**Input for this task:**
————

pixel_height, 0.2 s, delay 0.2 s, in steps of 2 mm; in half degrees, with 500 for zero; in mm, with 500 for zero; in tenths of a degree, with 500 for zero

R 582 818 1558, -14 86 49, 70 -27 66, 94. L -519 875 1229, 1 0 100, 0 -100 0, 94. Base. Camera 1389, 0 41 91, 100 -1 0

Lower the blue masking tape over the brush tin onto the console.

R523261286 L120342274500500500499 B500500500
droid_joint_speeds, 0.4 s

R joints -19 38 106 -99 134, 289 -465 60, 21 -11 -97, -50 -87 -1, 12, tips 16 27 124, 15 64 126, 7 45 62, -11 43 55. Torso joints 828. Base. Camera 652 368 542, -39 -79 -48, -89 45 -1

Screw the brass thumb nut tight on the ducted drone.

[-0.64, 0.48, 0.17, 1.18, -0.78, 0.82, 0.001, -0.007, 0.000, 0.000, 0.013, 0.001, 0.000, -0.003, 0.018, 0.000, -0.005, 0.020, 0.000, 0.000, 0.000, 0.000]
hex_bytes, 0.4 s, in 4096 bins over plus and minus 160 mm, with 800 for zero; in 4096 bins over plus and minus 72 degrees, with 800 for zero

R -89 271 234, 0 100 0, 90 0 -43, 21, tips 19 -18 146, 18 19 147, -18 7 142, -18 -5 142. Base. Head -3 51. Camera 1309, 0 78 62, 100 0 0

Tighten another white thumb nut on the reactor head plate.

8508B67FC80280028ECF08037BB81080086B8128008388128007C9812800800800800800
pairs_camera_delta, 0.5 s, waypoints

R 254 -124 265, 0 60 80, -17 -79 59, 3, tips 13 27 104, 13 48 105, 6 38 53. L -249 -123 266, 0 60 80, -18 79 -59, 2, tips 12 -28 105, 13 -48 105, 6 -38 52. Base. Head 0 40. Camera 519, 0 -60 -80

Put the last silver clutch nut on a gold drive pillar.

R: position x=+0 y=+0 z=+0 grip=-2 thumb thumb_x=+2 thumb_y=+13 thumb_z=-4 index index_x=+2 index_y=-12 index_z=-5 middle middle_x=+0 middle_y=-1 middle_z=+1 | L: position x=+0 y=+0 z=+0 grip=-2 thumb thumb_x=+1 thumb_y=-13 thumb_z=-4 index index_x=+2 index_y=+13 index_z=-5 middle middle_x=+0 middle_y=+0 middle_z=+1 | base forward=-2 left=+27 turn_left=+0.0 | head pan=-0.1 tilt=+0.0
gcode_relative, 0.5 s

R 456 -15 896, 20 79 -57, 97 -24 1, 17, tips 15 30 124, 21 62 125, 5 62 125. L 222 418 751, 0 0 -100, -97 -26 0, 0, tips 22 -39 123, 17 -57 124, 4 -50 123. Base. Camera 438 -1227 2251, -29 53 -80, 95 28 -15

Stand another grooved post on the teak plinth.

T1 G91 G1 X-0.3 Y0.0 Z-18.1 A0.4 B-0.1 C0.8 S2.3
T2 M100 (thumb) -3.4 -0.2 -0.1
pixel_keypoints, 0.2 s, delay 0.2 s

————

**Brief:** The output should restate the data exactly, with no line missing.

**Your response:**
pixel_height, 0.2 s, delay 0.2 s, in steps of 2 mm; in half degrees, with 500 for zero; in mm, with 500 for zero; in tenths of a degree, with 500 for zero

R 582 818 1558, -14 86 49, 70 -27 66, 94. L -519 875 1229, 1 0 100, 0 -100 0, 94. Base. Camera 1389, 0 41 91, 100 -1 0

Lower the blue masking tape over the brush tin onto the console.

R523261286 L120342274500500500499 B500500500
droid_joint_speeds, 0.4 s

R joints -19 38 106 -99 134, 289 -465 60, 21 -11 -97, -50 -87 -1, 12, tips 16 27 124, 15 64 126, 7 45 62, -11 43 55. Torso joints 828. Base. Camera 652 368 542, -39 -79 -48, -89 45 -1

Screw the brass thumb nut tight on the ducted drone.

[-0.64, 0.48, 0.17, 1.18, -0.78, 0.82, 0.001, -0.007, 0.000, 0.000, 0.013, 0.001, 0.000, -0.003, 0.018, 0.000, -0.005, 0.020, 0.000, 0.000, 0.000, 0.000]
hex_bytes, 0.4 s, in 4096 bins over plus and minus 160 mm, with 800 for zero; in 4096 bins over plus and minus 72 degrees, with 800 for zero

R -89 271 234, 0 100 0, 90 0 -43, 21, tips 19 -18 146, 18 19 147, -18 7 142, -18 -5 142. Base. Head -3 51. Camera 1309, 0 78 62, 100 0 0

Tighten another white thumb nut on the reactor head plate.

8508B67FC80280028ECF08037BB81080086B8128008388128007C9812800800800800800
pairs_camera_delta, 0.5 s, waypoints

R 254 -124 265, 0 60 80, -17 -79 59, 3, tips 13 27 104, 13 48 105, 6 38 53. L -249 -123 266, 0 60 80, -18 79 -59, 2, tips 12 -28 105, 13 -48 105, 6 -38 52. Base. Head 0 40. Camera 519, 0 -60 -80

Put the last silver clutch nut on a gold drive pillar.

R: position x=+0 y=+0 z=+0 grip=-2 thumb thumb_x=+2 thumb_y=+13 thumb_z=-4 index index_x=+2 index_y=-12 index_z=-5 middle middle_x=+0 middle_y=-1 middle_z=+1 | L: position x=+0 y=+0 z=+0 grip=-2 thumb thumb_x=+1 thumb_y=-13 thumb_z=-4 index index_x=+2 index_y=+13 index_z=-5 middle middle_x=+0 middle_y=+0 middle_z=+1 | base forward=-2 left=+27 turn_left=+0.0 | head pan=-0.1 tilt=+0.0
gcode_relative, 0.5 s

R 456 -15 896, 20 79 -57, 97 -24 1, 17, tips 15 30 124, 21 62 125, 5 62 125. L 222 418 751, 0 0 -100, -97 -26 0, 0, tips 22 -39 123, 17 -57 124, 4 -50 123. Base. Camera 438 -1227 2251, -29 53 -80, 95 28 -15

Stand another grooved post on the teak plinth.

T1 G91 G1 X-0.3 Y0.0 Z-18.1 A0.4 B-0.1 C0.8 S2.3
T2 M100 (thumb) -3.4 -0.2 -0.1
pixel_keypoints, 0.2 s, delay 0.2 s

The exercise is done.